It was the band's first album to combine experimental material with transitional pieces and segues. The single "Death Valley '69", which did not chart in either the US or UK the track was re-recorded for the album and released again as a single in June 1985. The album was named after the 1969 song "Bad Moon Rising" by Creedence Clearwater Revival.
The New York press largely ignored Sonic Youth as well as the noise rock scene in the city, until after a disastrous London debut in October 1983 that actually received rave reviews in British papers. When they returned to New York, the queue at CBGB for the band's concerts went around the block.

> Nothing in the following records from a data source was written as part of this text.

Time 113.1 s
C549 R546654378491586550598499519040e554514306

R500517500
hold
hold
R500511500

By mid-1984, Sonic Youth were playing almost weekly in the city, but its members started to realize that there was little future in their musical approach; Moore later said, "it was getting to the point of overkill". They retreated to the rehearsal room, retuned their guitars and changed their equipment so that they were unable to play their old songs, and began writing new material.

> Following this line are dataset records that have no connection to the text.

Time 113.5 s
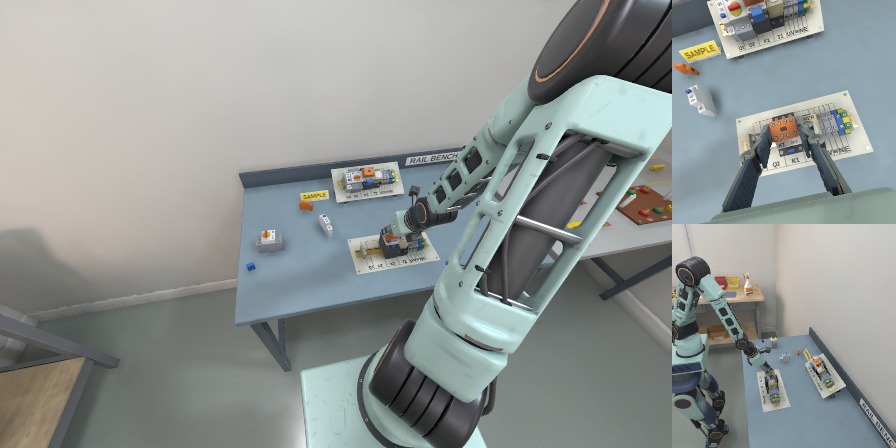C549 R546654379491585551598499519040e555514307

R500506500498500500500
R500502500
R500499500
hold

After a period of intense songwriting, the band entered producer Martin Bisi's BC Studio – implicitly, "Before Christ Studio", which is how the band credited it on the album – in Brooklyn, New York in September 1984. Bisi had recorded early rappers and local avant-garde musicians such as John Zorn, Elliott Sharp and Bill Laswell.

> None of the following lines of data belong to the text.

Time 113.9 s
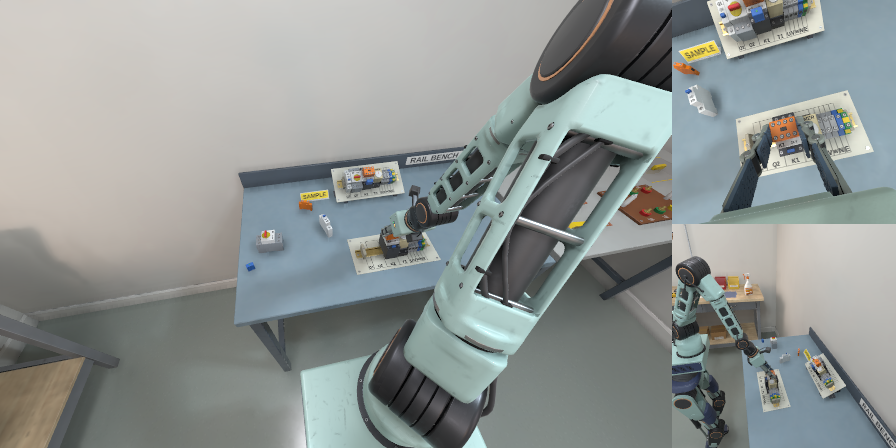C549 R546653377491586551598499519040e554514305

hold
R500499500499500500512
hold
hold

Bad Moon Rising's style has been described as noise rock, no wave and experimental rock. The album begins with "Intro", a short instrumental featuring several guitars, described by Michael Azerrad as "a melancholic, meowing slide line playing off a delicate stack of crystalline arpeggios." "Intro" segues into the next song, "Brave Men Run (In My Family)". The song begins with a single riff repeating for a minute. The riff fades into the album's third song, "Society Is a Hole", "a one-chord hymn to big-city anomie". Sonic Youth's use of transitional pieces in the album was inspired by their live shows, which featured either Moore or Ranaldo tuning guitars for up to five minutes while the other played slow transitory guitar riffs or prerecorded sound collages.
"I Love Her All the Time" features extensive prepared guitar by Ranaldo and the use of one chord, with a noise section in the middle; like many of the album's songs, it focuses on texture and rhythm rather than melody. The second side of Bad Moon Rising, which comprises the experimental "Ghost Bitch" (which features Ranaldo on acoustic guitar and references Native Americans' first encounter with European settlers), "I'm Insane" and "Justice is Might", expands on the soundscape concept; the songs feature repeating guitar riffs that segue from one song to the next, while Moore and Gordon mumble cryptic lyrics.
"Death Valley '69", the album's closer, was the result of a collaboration between Moore and New York singer and poet Lydia Lunch.